Le calcul d’une position en fonction de 3 distances est l’un des problèmes les plus classiques de la géolocalisation, de la robotique mobile, des réseaux de capteurs, de l’instrumentation indoor et de la navigation assistée. En français, on parle souvent de trilatération. Le principe est simple à énoncer : si vous connaissez la distance entre une cible inconnue et trois points de référence dont les coordonnées sont connues, vous pouvez estimer la position de cette cible. En pratique, ce problème est très souvent traité dans MATLAB car l’environnement permet de manipuler facilement les matrices, de visualiser les géométries de mesure et d’appliquer des méthodes numériques robustes.

Dans un plan 2D, chaque distance définit un cercle. Si le point A a pour coordonnées (x1, y1) et si la distance mesurée entre la cible et A vaut d1, alors la cible se trouve quelque part sur le cercle de centre A et de rayon d1. Avec un deuxième point B, vous obtenez un second cercle. Les deux cercles se coupent généralement en deux points. C’est le troisième point C, avec sa distance d3, qui sert à lever l’ambiguïté et à déterminer la position la plus probable. Lorsque les mesures sont parfaites, les trois cercles se croisent au même endroit. Lorsque les mesures sont bruitées, ce qui arrive presque toujours dans le monde réel, les cercles ne se coupent pas exactement et l’on recherche alors une solution qui minimise l’erreur globale.

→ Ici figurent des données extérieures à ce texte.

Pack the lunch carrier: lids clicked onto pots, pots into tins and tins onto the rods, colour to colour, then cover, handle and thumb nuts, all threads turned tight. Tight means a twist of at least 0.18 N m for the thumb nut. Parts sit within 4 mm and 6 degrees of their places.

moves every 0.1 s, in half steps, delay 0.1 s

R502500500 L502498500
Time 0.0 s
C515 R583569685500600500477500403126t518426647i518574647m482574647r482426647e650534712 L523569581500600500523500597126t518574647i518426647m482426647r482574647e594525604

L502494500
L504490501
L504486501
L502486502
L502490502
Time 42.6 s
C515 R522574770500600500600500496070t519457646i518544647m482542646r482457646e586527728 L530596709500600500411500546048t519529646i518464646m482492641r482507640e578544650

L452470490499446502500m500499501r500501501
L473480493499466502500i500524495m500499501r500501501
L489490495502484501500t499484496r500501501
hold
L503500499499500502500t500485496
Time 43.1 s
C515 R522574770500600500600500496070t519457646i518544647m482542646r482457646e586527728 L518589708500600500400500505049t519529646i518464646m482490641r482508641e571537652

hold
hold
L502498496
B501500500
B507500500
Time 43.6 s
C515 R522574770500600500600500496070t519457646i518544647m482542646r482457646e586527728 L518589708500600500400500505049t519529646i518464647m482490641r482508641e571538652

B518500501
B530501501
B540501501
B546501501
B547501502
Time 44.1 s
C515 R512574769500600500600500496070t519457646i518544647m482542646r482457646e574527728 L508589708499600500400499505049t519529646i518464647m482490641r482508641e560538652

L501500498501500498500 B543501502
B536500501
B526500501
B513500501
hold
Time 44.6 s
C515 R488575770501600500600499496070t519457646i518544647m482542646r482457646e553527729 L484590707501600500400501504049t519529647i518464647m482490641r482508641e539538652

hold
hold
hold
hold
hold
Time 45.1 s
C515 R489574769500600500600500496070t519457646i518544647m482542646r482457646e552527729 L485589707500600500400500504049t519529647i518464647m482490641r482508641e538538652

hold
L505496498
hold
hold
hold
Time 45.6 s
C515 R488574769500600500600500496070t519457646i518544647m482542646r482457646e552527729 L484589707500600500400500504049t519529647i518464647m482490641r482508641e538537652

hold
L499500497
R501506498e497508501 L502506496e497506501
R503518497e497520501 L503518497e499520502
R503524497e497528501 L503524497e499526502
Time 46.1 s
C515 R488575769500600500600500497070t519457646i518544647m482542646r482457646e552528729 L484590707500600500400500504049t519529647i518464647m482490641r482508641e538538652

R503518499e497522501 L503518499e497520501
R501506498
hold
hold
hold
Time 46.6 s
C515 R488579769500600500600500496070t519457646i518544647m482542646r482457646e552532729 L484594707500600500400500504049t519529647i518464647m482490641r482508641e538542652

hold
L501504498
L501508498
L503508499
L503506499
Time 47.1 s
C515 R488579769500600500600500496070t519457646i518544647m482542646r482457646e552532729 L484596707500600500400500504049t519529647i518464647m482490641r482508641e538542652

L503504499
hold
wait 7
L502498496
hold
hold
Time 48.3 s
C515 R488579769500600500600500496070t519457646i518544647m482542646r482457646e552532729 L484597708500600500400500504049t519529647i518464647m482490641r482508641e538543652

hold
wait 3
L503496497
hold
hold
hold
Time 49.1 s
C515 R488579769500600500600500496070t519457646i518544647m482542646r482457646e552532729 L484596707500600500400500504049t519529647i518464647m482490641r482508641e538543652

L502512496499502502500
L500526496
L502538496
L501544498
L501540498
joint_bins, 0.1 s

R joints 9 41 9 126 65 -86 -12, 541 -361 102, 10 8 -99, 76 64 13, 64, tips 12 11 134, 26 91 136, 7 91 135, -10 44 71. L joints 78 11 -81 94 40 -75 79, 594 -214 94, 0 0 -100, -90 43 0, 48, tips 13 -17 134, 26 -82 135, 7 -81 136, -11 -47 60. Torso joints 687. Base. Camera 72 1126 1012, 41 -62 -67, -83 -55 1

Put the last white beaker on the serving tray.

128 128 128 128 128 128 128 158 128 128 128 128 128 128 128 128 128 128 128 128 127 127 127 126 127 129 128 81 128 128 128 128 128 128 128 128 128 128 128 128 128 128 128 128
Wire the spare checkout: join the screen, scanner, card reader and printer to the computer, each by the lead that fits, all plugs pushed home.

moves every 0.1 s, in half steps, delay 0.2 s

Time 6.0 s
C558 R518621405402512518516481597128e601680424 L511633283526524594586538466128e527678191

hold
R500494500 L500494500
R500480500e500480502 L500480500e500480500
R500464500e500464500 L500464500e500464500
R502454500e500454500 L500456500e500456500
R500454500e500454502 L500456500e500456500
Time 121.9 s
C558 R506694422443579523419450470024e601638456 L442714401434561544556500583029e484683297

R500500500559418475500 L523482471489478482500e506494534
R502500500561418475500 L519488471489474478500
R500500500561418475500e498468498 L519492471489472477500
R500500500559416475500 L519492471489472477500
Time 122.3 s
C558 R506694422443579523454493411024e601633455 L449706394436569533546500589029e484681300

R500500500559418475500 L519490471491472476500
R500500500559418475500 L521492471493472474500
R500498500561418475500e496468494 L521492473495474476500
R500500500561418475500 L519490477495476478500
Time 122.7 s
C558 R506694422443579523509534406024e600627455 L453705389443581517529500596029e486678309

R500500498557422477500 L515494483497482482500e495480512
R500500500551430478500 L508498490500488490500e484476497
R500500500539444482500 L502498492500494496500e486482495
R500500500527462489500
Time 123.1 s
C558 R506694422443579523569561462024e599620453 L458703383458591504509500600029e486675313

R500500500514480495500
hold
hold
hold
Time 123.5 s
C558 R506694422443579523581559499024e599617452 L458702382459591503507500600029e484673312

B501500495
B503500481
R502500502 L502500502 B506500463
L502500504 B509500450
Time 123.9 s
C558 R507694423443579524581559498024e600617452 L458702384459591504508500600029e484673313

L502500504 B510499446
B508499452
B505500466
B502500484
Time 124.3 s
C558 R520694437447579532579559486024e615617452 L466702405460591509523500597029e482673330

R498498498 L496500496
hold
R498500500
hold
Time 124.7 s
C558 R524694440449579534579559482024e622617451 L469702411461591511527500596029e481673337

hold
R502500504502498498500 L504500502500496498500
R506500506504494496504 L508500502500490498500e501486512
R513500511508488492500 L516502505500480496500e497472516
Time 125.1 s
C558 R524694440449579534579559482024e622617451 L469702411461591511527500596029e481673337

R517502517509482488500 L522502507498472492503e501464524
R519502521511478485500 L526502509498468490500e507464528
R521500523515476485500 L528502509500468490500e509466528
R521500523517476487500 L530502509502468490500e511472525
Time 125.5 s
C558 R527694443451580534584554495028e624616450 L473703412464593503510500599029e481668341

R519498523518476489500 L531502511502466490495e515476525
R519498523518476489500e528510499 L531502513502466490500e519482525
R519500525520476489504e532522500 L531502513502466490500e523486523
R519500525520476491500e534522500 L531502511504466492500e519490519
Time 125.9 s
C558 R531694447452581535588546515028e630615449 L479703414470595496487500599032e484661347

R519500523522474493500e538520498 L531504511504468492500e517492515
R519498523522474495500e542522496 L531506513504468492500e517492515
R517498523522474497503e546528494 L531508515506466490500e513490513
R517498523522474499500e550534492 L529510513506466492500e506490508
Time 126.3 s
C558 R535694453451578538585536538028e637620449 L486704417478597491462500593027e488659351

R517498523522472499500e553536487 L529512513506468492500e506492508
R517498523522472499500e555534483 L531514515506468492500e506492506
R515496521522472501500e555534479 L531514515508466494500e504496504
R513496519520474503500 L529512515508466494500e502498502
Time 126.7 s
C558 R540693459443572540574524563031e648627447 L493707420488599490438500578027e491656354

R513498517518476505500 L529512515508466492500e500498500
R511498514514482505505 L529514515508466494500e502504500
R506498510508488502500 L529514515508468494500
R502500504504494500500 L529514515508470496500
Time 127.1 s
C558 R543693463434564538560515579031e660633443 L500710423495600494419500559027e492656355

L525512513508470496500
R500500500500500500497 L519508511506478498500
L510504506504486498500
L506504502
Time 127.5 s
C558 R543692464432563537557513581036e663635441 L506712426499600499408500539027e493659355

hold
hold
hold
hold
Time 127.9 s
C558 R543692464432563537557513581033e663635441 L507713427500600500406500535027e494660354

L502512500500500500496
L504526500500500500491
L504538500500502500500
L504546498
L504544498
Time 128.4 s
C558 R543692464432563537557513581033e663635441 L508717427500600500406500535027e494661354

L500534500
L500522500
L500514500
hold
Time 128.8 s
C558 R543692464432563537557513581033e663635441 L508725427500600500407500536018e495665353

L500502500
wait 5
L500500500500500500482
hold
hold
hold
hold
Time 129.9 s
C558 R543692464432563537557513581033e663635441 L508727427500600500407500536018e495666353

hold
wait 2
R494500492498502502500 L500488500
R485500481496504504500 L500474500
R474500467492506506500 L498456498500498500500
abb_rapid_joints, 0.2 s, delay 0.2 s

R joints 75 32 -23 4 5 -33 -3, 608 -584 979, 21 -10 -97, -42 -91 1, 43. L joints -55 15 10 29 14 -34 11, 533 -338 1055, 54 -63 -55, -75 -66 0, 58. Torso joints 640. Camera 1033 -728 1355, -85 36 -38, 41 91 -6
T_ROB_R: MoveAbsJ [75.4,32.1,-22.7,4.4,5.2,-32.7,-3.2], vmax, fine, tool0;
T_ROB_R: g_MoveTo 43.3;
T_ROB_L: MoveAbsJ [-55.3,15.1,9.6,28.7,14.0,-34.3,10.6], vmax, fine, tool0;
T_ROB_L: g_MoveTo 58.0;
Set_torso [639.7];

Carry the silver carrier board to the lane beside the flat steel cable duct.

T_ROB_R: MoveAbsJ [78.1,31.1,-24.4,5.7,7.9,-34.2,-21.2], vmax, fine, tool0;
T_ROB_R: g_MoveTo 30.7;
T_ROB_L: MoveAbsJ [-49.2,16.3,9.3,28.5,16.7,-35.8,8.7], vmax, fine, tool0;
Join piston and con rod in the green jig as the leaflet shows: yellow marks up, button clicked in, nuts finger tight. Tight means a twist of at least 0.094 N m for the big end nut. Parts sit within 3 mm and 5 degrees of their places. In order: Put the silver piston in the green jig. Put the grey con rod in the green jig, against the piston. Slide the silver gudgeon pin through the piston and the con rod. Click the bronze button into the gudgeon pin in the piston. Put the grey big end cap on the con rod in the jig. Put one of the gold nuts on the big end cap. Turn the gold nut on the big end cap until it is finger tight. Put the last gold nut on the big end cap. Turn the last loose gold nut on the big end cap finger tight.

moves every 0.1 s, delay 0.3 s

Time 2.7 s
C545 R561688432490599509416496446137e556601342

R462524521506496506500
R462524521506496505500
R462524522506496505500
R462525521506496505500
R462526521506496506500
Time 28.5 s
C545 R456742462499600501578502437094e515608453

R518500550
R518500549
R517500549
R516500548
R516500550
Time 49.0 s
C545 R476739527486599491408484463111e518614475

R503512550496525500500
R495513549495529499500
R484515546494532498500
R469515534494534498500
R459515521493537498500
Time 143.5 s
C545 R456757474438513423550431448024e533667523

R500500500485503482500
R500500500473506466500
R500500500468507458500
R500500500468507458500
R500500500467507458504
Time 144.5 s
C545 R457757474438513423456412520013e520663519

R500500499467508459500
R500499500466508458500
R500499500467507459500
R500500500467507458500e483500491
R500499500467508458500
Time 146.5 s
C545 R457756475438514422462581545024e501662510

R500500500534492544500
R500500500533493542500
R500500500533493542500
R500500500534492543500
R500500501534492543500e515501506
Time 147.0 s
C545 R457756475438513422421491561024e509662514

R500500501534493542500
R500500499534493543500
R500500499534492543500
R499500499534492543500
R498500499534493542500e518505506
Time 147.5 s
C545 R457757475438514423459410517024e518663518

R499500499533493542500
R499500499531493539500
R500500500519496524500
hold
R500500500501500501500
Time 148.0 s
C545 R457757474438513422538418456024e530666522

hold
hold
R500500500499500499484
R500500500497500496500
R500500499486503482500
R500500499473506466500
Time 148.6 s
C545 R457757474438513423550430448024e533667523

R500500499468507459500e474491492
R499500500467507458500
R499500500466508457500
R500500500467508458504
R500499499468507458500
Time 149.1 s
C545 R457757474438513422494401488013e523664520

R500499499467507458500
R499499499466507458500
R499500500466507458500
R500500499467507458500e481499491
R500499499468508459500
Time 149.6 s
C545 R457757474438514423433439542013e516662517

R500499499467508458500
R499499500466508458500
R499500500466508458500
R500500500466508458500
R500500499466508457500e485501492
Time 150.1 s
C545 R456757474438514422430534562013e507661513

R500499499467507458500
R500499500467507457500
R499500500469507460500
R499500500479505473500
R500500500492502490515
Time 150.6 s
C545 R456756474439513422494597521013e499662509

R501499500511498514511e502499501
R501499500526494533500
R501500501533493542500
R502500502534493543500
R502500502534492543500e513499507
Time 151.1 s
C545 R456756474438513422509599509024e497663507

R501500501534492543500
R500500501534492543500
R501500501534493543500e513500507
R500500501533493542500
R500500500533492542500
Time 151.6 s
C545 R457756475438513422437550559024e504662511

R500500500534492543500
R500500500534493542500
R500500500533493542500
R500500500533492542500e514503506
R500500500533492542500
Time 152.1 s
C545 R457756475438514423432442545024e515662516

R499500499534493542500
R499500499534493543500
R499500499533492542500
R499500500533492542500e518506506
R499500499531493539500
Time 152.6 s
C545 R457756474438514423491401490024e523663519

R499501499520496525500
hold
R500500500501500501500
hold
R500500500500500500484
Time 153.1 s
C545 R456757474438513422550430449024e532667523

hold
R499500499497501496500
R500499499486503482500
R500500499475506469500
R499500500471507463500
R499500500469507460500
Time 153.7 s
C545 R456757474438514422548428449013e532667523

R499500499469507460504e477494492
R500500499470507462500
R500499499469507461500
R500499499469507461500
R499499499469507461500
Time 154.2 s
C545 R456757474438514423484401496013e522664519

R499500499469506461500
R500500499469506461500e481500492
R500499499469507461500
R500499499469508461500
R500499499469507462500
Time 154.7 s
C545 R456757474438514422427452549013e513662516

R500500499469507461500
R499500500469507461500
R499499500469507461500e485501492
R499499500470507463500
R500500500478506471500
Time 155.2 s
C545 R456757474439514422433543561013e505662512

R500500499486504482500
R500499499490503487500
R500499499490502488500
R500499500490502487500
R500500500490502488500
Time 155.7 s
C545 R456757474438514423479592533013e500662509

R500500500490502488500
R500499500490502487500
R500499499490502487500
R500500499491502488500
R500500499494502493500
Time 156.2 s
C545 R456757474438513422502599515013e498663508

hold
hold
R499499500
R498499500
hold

Pourquoi MATLAB est si adapté à la trilatération

MATLAB reste un excellent choix pour ce type de calcul pour plusieurs raisons. D’abord, les équations de trilatération se prêtent naturellement à une écriture matricielle. Ensuite, MATLAB facilite l’expérimentation rapide : on peut partir d’un cas simple en 2D, puis étendre vers la 3D, introduire du bruit, comparer plusieurs méthodes d’estimation, tracer les cercles et vérifier visuellement la cohérence du résultat. Enfin, l’écosystème MATLAB inclut des outils d’optimisation, de traitement du signal, de filtrage et de simulation qui s’intègrent très bien à un projet de localisation plus large.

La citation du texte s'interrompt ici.